As with the continuous case, this chapter will be more applied than theoretical. Because there a fewer common discrete distributions, we will focus more on specifcs than in the continuous chapter. The main ones also tend to have common use cases in algorithms.

Common Distributions

We will briefly review the common distributions.

Bernoulli

The most basic, binary case which I will assume you are familiar with. Its PMF is $$P(X=x)=\begin{cases} p & \text{if }x=1\\ 1-p & \text{if }x=0 \end{cases}$$ Due to it corresponding to a binary outcome with a given probability, this is one of the fundamental building blocks. Often this will be available from a library in your language of choice, but it is good to know how to implement it.

Binomial Distribution

The number of successes in n independent Bernoulli trials has a PMF given by $$P(X=k)={n \choose k} p^k(1-p)^{n-k};\quad k=0,1,\dots,n$$

Multinomial Distribution

The multinomial distribution extends the binomial distribution into more than 2 possible outcomes.

Let n be the total number of trials; \(p_1,p_2,\dots,p_k\) be the probabilities for the k categories such that \(\sum_{i=1}^kp_i=1\); and \(x_1,x_2,\dots,x_k\) be the number of times each category is observed, where \(\sum_{i=1}^kx_i=n\).

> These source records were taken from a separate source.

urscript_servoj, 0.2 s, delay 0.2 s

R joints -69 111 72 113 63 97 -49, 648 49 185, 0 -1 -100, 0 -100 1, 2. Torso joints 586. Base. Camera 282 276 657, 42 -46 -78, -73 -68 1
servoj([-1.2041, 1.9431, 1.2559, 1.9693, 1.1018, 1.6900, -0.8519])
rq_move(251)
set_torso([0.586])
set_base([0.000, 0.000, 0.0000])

The probability of a particular combination is given by the multinomial PMF: $$P(X_1=x_1,X_2=x_2,\dots,X_k=x_k)=\frac{n!}{x_1!x_2!\dots x_k!}p_1^{x_1}p_{2}^{x_2}\dots p_k^{x_k}$$ If you only care about one outcome of many, you essentially reduce it to a binomial case where the outcomes are desired category and any other category. Thus, the marginal distribution is given by: $$P(X_i=x_i)={n\choose x_i}p_i^{x_i}(1-p_i)^{n-x_i}$$ This can be a useful relationship for algorithms.

Geometric Distribution

Models the number of trials until the first success in a series of Bernoulli trials. Can be extended to the Negative Binomial Distribution. $$P(X=k)=(1-p)^{k-1}p;\quad k=1,2,3,\dots$$

Negative Binomial Distribution

Similar to how the binomial is the sum of independent Bernoulli trials, the negative binomial is a sum of Geometric distributions. This particular distribution has an annoyingly high number of ways to parameterize it, but for the purpose of the book, we will use the convention that it corresponds to the number of failures in a series of Bernoulli trials until you get r successes, where r is a given integer. $$P(X=k)={k+r-1 \choose k}(1-p)^kp^r$$

Poisson Distribution

Represents the number of events in a fixed interval of time or space when events occur independently at a constant rate \(\lambda\) $$P(X=k)=\frac{\lambda^ke^{-\lambda}}{k!};\quad k=0,1,2,\dots$$

Distribution-Specific Algorithms

While general methods like Inverse Transform Sampling and Rejection Sampling can be applied to any distribution, there are distribution-specific algorithms that offer more efficient sampling for particular distributions. These algorithms often take advantage of the structure of the distribution's probability mass function (PMF) or cumulative distribution function (CDF). Other properties that can be taken advantage of are convolution relationships, such as Bernoulli and Binomial; Geometric and Negative Binomial.

Bernoulli

The Bernoulli distribution can be sampled directly using a uniform random variable.

Generate a U(0,1)

Generate a random uniform number \(U\sim\mathcal{U}(0,1)\)

Compare Against P

If \(U\leq p\), return 1; else, return 0.

Binomial

Direct Summation

We can take advantage of the fact that the sum of iid Bernoullis is equivalent to a Binomial distribution.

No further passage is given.